A retinite pigmentosa é um grupo de doenças oculares hereditárias que gradualmente roubam a visão, muitas vezes começando com dificuldade para enxergar no escuro e reduzindo progressivamente o campo visual. Este estudo foca em uma alteração genética comum em pacientes japoneses e faz uma pergunta simples, porém importante: algumas formas dessa doença progridem de maneira mais branda que outras, e as imagens oculares podem revelar quem provavelmente manterá visão útil por mais tempo?

Um olhar mais atento a um único gene

A pesquisa concentra-se em um gene chamado EYS, que é ativo apenas no olho e ajuda a manter estruturalmente estáveis as células fotossensíveis da retina. Quando esse gene é afetado, essas células se degradam ao longo do tempo, causando retinite pigmentosa. No Japão, alterações no EYS são uma das principais causas dessa condição. Entre muitas mudanças possíveis, a equipe focou em uma variante específica, chamada G843E, que trabalhos anteriores sugeriam poder reduzir a função do gene sem destruí-la por completo.

Figure 1. Diferentes alterações no gene EYS levam a padrões de dano retiniano mais leves ou mais graves na retinite pigmentosa.
Figure 1. Diferentes alterações no gene EYS levam a padrões de dano retiniano mais leves ou mais graves na retinite pigmentosa.

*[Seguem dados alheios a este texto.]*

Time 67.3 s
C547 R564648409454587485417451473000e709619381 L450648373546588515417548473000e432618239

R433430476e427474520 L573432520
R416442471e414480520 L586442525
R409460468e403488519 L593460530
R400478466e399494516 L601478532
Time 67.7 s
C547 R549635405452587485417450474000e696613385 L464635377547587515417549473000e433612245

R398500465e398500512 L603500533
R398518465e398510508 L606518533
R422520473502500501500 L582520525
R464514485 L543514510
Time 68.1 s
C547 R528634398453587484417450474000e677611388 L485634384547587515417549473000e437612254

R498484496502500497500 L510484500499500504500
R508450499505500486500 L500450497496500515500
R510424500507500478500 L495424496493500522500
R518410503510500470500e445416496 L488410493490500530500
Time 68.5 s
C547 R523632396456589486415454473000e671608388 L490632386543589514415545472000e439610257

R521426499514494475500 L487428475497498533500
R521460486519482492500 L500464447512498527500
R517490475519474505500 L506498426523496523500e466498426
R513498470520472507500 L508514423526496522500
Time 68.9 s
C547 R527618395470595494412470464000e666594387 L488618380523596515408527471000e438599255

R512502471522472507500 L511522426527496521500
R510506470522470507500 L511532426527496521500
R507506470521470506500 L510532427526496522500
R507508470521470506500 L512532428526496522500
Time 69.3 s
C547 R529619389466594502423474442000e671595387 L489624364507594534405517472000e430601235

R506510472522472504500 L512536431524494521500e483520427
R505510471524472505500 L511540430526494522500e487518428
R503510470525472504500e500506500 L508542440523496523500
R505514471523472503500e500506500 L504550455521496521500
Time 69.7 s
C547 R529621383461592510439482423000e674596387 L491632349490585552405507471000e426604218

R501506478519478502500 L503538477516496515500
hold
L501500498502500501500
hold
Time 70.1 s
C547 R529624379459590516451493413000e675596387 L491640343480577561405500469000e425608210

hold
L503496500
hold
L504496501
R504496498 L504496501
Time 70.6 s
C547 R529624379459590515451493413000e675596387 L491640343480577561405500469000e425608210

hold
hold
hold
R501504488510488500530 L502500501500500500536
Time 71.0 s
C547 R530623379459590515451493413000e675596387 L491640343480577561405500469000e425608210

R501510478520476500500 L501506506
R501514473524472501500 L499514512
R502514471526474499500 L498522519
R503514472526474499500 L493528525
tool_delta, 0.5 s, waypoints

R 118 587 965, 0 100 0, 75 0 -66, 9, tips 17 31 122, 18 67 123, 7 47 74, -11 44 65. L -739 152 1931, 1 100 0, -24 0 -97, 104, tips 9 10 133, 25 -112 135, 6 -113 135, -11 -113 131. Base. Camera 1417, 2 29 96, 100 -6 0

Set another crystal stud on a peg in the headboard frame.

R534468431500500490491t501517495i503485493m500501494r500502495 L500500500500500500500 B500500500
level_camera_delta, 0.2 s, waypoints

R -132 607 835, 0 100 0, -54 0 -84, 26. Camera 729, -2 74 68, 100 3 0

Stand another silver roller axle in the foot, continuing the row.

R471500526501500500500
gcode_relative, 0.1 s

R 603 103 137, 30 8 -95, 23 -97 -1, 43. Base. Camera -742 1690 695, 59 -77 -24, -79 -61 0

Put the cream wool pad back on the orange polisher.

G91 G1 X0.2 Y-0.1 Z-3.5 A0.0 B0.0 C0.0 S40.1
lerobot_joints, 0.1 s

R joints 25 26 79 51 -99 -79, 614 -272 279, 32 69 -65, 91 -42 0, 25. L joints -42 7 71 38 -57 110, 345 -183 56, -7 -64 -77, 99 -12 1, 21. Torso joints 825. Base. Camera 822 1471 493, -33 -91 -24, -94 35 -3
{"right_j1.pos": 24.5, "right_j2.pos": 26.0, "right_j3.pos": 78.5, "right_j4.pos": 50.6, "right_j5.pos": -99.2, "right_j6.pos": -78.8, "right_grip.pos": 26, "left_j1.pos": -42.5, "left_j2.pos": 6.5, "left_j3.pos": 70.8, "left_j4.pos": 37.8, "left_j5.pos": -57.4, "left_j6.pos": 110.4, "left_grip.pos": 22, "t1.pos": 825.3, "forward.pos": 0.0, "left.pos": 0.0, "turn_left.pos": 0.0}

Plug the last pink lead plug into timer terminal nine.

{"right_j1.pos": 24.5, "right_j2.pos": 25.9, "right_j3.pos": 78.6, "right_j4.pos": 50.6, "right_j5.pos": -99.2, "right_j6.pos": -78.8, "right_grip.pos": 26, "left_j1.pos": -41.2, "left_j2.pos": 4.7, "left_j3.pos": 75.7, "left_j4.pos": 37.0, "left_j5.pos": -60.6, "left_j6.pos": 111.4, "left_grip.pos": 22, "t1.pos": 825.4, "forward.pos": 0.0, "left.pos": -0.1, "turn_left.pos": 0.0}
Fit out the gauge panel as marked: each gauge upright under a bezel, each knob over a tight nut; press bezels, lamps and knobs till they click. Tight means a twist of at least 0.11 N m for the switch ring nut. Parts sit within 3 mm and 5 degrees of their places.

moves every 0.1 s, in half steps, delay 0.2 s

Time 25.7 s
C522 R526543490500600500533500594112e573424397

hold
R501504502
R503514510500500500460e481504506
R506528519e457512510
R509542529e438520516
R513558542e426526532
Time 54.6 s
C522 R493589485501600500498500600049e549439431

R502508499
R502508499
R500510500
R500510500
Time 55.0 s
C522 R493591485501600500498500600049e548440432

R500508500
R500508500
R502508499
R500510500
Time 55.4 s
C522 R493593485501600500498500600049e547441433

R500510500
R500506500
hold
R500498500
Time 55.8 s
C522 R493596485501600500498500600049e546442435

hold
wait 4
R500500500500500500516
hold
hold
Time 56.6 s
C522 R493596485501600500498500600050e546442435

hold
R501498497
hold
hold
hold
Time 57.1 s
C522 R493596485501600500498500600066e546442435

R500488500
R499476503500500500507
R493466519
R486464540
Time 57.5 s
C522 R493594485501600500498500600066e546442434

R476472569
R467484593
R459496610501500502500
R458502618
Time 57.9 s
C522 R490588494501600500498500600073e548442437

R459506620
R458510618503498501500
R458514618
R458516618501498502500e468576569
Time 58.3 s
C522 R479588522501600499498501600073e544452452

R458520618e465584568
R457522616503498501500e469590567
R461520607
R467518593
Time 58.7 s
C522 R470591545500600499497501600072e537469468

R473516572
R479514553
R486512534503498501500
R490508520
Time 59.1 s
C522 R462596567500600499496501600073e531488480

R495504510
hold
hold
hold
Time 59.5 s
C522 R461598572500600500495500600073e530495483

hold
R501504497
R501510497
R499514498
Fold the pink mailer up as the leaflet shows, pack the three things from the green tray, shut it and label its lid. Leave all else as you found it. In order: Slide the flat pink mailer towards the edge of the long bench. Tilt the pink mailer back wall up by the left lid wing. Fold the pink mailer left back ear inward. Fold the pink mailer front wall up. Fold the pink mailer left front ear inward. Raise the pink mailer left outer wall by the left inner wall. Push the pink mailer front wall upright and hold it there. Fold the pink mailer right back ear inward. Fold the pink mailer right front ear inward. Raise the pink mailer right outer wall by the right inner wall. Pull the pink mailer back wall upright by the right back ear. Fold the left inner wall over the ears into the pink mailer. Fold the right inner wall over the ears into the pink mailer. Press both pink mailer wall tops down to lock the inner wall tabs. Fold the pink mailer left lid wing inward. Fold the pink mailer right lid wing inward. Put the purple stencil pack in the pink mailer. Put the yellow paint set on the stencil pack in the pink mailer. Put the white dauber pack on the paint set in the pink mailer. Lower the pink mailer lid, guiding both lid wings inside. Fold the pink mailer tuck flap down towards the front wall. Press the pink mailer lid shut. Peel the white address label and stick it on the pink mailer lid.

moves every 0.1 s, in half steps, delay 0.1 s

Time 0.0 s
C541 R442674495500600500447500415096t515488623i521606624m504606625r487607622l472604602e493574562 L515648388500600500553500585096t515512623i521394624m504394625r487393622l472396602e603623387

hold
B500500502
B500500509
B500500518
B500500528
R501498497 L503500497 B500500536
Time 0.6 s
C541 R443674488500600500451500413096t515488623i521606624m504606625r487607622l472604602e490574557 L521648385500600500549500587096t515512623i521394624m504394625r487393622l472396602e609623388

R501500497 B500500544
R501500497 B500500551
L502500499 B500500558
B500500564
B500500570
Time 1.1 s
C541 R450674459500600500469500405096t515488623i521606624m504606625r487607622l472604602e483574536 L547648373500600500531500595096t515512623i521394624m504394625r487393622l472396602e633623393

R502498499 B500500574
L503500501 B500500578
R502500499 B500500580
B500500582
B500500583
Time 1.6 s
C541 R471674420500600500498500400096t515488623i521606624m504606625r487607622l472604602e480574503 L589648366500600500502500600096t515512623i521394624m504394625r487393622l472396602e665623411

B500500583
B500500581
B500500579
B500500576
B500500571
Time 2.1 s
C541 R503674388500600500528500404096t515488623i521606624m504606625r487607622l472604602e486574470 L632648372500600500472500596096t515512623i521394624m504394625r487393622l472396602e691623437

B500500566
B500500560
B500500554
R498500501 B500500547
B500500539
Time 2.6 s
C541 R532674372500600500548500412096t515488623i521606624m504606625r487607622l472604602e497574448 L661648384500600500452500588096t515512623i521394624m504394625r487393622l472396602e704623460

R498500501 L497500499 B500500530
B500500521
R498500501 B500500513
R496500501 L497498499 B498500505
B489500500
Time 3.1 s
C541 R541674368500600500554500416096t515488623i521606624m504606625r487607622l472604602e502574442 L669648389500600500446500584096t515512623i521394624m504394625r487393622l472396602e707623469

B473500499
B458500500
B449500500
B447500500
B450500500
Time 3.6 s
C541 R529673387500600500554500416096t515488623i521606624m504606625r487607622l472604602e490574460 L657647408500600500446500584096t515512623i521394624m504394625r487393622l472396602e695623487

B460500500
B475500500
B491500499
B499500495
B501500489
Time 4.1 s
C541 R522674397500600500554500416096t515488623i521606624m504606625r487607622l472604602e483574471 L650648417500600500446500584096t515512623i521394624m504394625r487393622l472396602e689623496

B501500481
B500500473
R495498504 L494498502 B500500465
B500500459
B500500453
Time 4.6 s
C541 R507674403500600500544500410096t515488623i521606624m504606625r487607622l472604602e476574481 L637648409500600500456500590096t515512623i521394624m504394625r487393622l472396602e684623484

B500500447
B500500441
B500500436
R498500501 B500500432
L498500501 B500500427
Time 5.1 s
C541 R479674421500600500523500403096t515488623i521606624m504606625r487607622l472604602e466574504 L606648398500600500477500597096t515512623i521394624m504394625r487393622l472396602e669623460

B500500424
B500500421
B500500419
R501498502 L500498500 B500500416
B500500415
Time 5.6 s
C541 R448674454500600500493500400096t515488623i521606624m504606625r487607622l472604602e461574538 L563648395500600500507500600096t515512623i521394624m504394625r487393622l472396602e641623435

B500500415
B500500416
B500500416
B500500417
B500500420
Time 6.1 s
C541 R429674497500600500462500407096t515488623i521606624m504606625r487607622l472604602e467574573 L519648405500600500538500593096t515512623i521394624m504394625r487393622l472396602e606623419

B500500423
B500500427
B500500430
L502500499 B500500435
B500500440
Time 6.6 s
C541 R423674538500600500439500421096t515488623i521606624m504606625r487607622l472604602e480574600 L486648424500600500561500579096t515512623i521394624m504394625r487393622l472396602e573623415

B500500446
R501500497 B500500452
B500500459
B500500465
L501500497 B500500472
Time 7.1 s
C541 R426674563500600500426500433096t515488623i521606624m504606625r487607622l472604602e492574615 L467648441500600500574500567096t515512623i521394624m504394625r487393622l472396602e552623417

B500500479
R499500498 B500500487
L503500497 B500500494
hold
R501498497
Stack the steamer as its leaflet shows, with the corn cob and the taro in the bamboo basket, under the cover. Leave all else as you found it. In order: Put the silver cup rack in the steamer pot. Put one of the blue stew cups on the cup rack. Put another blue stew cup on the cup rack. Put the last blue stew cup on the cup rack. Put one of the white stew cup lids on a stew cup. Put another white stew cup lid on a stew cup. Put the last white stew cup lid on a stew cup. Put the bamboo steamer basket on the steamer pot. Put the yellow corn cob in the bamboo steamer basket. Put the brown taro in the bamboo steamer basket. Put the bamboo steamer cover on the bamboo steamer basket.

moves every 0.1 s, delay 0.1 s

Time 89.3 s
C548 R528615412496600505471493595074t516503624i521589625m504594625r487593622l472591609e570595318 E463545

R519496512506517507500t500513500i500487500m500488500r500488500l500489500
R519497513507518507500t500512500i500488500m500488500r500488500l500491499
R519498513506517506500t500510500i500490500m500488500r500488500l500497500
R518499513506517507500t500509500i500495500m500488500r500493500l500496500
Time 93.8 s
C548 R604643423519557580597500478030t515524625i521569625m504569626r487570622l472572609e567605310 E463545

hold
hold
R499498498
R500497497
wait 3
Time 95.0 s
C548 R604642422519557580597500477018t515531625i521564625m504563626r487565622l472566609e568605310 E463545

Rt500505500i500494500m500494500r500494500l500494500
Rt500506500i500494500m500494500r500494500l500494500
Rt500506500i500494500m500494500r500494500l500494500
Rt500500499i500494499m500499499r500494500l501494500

Comparando dois grupos de pacientes

Os investigadores revisaram prontuários médicos e dados genéticos de 127 pacientes japoneses que apresentavam alterações patogênicas em ambas as cópias do gene EYS. Eles os dividiram em dois grupos principais: 32 pacientes que carregavam a variante G843E juntamente com outra alteração prejudicial no EYS, e 52 pacientes cujas alterações no EYS eram de tipos mais graves, que tendem a interromper completamente a proteína. Para tornar as comparações justas, concentraram-se em pessoas entre 40 e 60 anos e examinaram várias medidas clínicas, incluindo acuidade visual central, testes de campo visual e uma característica estrutural nas imagens da retina chamada zona elipsoide, que marca a parte saudável da camada fotossensível.

O que as tomografias revelaram

Na superfície, os dois grupos pareciam semelhantes em alguns aspectos: apresentavam acuidade visual central e resultados de campo visual comparáveis por volta dos 50 anos, e suas fotografias de fundo de olho mostravam sinais típicos de retinite pigmentosa, como vasos estreitados e pigmentação irregular. As diferenças marcantes surgiram quando os pesquisadores analisaram a zona elipsoide na tomografia de coerência óptica, uma técnica de imagem não invasiva que gera cortes transversais da retina. Pacientes com a variante G843E desenvolveram sintomas mais tarde na vida e, em idade semelhante, tinham aproximadamente o dobro da largura da zona elipsoide preservada em comparação com aqueles sem essa variante, o que significa que uma extensão maior de suas células fotossensíveis permanecia estruturalmente intacta.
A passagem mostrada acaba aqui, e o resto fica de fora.